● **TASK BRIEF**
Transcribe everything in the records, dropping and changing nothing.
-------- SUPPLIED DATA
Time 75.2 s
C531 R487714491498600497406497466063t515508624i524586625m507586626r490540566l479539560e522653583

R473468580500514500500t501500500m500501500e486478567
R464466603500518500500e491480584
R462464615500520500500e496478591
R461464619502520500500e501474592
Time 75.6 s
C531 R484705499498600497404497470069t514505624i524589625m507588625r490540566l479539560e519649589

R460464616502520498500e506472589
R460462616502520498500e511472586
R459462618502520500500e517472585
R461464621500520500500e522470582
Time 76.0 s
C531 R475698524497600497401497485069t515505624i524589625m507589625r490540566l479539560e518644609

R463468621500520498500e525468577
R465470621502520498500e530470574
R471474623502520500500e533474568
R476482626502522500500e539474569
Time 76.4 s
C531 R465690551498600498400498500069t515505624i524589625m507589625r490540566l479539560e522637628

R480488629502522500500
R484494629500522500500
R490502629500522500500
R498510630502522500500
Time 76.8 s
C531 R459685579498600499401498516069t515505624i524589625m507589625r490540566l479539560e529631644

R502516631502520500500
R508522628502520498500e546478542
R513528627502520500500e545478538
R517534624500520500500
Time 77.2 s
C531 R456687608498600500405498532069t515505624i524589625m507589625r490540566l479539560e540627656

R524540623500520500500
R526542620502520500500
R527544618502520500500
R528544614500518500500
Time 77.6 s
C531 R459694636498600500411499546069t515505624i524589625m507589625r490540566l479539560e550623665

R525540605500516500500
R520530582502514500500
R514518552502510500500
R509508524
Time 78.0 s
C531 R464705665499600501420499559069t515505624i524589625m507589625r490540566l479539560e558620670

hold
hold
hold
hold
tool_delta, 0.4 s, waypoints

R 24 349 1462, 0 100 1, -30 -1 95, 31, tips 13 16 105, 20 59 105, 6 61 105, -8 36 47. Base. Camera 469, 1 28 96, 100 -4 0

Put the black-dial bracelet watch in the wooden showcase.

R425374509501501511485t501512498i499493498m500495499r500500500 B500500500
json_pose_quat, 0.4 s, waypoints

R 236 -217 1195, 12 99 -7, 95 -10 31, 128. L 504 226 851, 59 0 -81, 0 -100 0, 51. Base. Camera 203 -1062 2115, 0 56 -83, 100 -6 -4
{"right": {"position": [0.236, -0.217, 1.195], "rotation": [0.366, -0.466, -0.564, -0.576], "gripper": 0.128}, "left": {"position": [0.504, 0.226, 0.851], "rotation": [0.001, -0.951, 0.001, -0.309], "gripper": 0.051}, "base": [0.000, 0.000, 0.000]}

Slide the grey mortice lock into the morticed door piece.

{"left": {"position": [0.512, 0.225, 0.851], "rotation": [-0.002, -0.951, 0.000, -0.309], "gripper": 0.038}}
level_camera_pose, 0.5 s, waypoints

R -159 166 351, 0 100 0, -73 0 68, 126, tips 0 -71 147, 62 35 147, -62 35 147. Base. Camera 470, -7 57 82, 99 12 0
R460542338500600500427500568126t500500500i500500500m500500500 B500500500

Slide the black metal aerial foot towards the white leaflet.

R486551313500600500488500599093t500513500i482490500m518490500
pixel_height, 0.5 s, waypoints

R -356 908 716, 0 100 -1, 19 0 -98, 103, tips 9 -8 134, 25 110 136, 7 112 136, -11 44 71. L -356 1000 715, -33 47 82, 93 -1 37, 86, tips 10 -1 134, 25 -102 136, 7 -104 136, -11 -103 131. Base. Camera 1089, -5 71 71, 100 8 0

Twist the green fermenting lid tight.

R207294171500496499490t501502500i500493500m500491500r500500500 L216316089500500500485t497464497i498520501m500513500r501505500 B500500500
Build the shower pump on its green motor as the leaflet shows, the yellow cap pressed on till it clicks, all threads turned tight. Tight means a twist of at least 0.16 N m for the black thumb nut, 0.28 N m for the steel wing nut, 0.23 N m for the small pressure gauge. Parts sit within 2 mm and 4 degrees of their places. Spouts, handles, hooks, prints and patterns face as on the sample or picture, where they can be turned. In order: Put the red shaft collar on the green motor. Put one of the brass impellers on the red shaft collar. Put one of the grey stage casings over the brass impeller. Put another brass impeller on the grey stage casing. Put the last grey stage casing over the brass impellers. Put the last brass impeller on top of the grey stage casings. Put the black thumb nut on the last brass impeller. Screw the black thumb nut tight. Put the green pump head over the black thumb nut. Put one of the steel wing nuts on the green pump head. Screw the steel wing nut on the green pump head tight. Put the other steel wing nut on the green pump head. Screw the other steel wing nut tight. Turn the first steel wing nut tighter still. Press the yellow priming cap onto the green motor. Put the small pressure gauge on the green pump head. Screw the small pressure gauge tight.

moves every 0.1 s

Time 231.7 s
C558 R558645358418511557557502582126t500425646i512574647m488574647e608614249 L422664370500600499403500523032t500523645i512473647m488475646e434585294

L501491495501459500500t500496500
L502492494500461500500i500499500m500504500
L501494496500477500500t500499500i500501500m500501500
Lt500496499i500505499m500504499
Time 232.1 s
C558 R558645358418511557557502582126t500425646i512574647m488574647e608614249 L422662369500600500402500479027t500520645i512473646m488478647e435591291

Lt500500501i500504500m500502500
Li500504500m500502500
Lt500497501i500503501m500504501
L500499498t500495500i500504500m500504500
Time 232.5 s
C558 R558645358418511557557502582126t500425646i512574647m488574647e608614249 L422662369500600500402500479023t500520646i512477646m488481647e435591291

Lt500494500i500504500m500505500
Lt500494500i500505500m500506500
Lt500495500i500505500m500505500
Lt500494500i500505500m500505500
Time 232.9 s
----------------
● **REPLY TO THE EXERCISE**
Time 75.2 s
C531 R487714491498600497406497466063t515508624i524586625m507586626r490540566l479539560e522653583

R473468580500514500500t501500500m500501500e486478567
R464466603500518500500e491480584
R462464615500520500500e496478591
R461464619502520500500e501474592
Time 75.6 s
C531 R484705499498600497404497470069t514505624i524589625m507588625r490540566l479539560e519649589

R460464616502520498500e506472589
R460462616502520498500e511472586
R459462618502520500500e517472585
R461464621500520500500e522470582
Time 76.0 s
C531 R475698524497600497401497485069t515505624i524589625m507589625r490540566l479539560e518644609

R463468621500520498500e525468577
R465470621502520498500e530470574
R471474623502520500500e533474568
R476482626502522500500e539474569
Time 76.4 s
C531 R465690551498600498400498500069t515505624i524589625m507589625r490540566l479539560e522637628

R480488629502522500500
R484494629500522500500
R490502629500522500500
R498510630502522500500
Time 76.8 s
C531 R459685579498600499401498516069t515505624i524589625m507589625r490540566l479539560e529631644

R502516631502520500500
R508522628502520498500e546478542
R513528627502520500500e545478538
R517534624500520500500
Time 77.2 s
C531 R456687608498600500405498532069t515505624i524589625m507589625r490540566l479539560e540627656

R524540623500520500500
R526542620502520500500
R527544618502520500500
R528544614500518500500
Time 77.6 s
C531 R459694636498600500411499546069t515505624i524589625m507589625r490540566l479539560e550623665

R525540605500516500500
R520530582502514500500
R514518552502510500500
R509508524
Time 78.0 s
C531 R464705665499600501420499559069t515505624i524589625m507589625r490540566l479539560e558620670

hold
hold
hold
hold
tool_delta, 0.4 s, waypoints

R 24 349 1462, 0 100 1, -30 -1 95, 31, tips 13 16 105, 20 59 105, 6 61 105, -8 36 47. Base. Camera 469, 1 28 96, 100 -4 0

Put the black-dial bracelet watch in the wooden showcase.

R425374509501501511485t501512498i499493498m500495499r500500500 B500500500
json_pose_quat, 0.4 s, waypoints

R 236 -217 1195, 12 99 -7, 95 -10 31, 128. L 504 226 851, 59 0 -81, 0 -100 0, 51. Base. Camera 203 -1062 2115, 0 56 -83, 100 -6 -4
{"right": {"position": [0.236, -0.217, 1.195], "rotation": [0.366, -0.466, -0.564, -0.576], "gripper": 0.128}, "left": {"position": [0.504, 0.226, 0.851], "rotation": [0.001, -0.951, 0.001, -0.309], "gripper": 0.051}, "base": [0.000, 0.000, 0.000]}

Slide the grey mortice lock into the morticed door piece.

{"left": {"position": [0.512, 0.225, 0.851], "rotation": [-0.002, -0.951, 0.000, -0.309], "gripper": 0.038}}
level_camera_pose, 0.5 s, waypoints

R -159 166 351, 0 100 0, -73 0 68, 126, tips 0 -71 147, 62 35 147, -62 35 147. Base. Camera 470, -7 57 82, 99 12 0
R460542338500600500427500568126t500500500i500500500m500500500 B500500500

Slide the black metal aerial foot towards the white leaflet.

R486551313500600500488500599093t500513500i482490500m518490500
pixel_height, 0.5 s, waypoints

R -356 908 716, 0 100 -1, 19 0 -98, 103, tips 9 -8 134, 25 110 136, 7 112 136, -11 44 71. L -356 1000 715, -33 47 82, 93 -1 37, 86, tips 10 -1 134, 25 -102 136, 7 -104 136, -11 -103 131. Base. Camera 1089, -5 71 71, 100 8 0

Twist the green fermenting lid tight.

R207294171500496499490t501502500i500493500m500491500r500500500 L216316089500500500485t497464497i498520501m500513500r501505500 B500500500
Build the shower pump on its green motor as the leaflet shows, the yellow cap pressed on till it clicks, all threads turned tight. Tight means a twist of at least 0.16 N m for the black thumb nut, 0.28 N m for the steel wing nut, 0.23 N m for the small pressure gauge. Parts sit within 2 mm and 4 degrees of their places. Spouts, handles, hooks, prints and patterns face as on the sample or picture, where they can be turned. In order: Put the red shaft collar on the green motor. Put one of the brass impellers on the red shaft collar. Put one of the grey stage casings over the brass impeller. Put another brass impeller on the grey stage casing. Put the last grey stage casing over the brass impellers. Put the last brass impeller on top of the grey stage casings. Put the black thumb nut on the last brass impeller. Screw the black thumb nut tight. Put the green pump head over the black thumb nut. Put one of the steel wing nuts on the green pump head. Screw the steel wing nut on the green pump head tight. Put the other steel wing nut on the green pump head. Screw the other steel wing nut tight. Turn the first steel wing nut tighter still. Press the yellow priming cap onto the green motor. Put the small pressure gauge on the green pump head. Screw the small pressure gauge tight.

moves every 0.1 s

Time 231.7 s
C558 R558645358418511557557502582126t500425646i512574647m488574647e608614249 L422664370500600499403500523032t500523645i512473647m488475646e434585294

L501491495501459500500t500496500
L502492494500461500500i500499500m500504500
L501494496500477500500t500499500i500501500m500501500
Lt500496499i500505499m500504499
Time 232.1 s
C558 R558645358418511557557502582126t500425646i512574647m488574647e608614249 L422662369500600500402500479027t500520645i512473646m488478647e435591291

Lt500500501i500504500m500502500
Li500504500m500502500
Lt500497501i500503501m500504501
L500499498t500495500i500504500m500504500
Time 232.5 s
C558 R558645358418511557557502582126t500425646i512574647m488574647e608614249 L422662369500600500402500479023t500520646i512477646m488481647e435591291

Lt500494500i500504500m500505500
Lt500494500i500505500m500506500
Lt500495500i500505500m500505500
Lt500494500i500505500m500505500
Time 232.9 s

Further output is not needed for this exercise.